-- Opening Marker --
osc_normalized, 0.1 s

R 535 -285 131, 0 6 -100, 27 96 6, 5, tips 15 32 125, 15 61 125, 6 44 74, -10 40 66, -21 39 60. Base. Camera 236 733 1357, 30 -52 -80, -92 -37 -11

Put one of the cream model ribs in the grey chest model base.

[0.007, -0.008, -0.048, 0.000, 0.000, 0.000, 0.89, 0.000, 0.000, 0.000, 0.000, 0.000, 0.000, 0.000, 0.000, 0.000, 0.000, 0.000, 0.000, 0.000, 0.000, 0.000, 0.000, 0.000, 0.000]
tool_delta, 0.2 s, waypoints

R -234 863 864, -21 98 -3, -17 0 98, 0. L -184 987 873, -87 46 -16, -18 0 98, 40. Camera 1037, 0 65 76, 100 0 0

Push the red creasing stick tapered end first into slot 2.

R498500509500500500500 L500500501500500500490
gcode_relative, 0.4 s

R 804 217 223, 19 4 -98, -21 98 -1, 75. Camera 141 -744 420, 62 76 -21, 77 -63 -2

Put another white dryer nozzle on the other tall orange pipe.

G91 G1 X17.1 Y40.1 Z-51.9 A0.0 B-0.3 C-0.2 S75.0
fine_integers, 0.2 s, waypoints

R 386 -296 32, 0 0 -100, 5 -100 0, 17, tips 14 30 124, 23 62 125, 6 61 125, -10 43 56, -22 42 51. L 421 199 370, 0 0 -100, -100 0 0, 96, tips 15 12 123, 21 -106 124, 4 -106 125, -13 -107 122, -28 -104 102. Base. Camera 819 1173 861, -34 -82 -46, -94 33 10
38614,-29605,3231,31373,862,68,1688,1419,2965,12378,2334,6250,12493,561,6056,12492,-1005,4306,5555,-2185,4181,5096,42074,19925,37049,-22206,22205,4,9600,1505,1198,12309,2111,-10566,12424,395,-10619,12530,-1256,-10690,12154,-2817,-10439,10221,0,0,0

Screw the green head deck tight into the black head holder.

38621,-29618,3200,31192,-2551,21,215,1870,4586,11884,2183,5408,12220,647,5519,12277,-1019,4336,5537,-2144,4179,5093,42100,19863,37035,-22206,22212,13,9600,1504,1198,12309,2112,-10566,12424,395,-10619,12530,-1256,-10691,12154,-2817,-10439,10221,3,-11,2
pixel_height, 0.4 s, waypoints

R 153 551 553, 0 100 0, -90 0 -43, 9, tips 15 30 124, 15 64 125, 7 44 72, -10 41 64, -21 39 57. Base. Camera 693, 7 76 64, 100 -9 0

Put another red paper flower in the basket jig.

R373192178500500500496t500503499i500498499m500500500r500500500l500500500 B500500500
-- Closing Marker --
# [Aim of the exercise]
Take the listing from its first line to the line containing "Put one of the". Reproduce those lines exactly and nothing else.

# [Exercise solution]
osc_normalized, 0.1 s

R 535 -285 131, 0 6 -100, 27 96 6, 5, tips 15 32 125, 15 61 125, 6 44 74, -10 40 66, -21 39 60. Base. Camera 236 733 1357, 30 -52 -80, -92 -37 -11

Put one of the cream model ribs in the grey chest model base.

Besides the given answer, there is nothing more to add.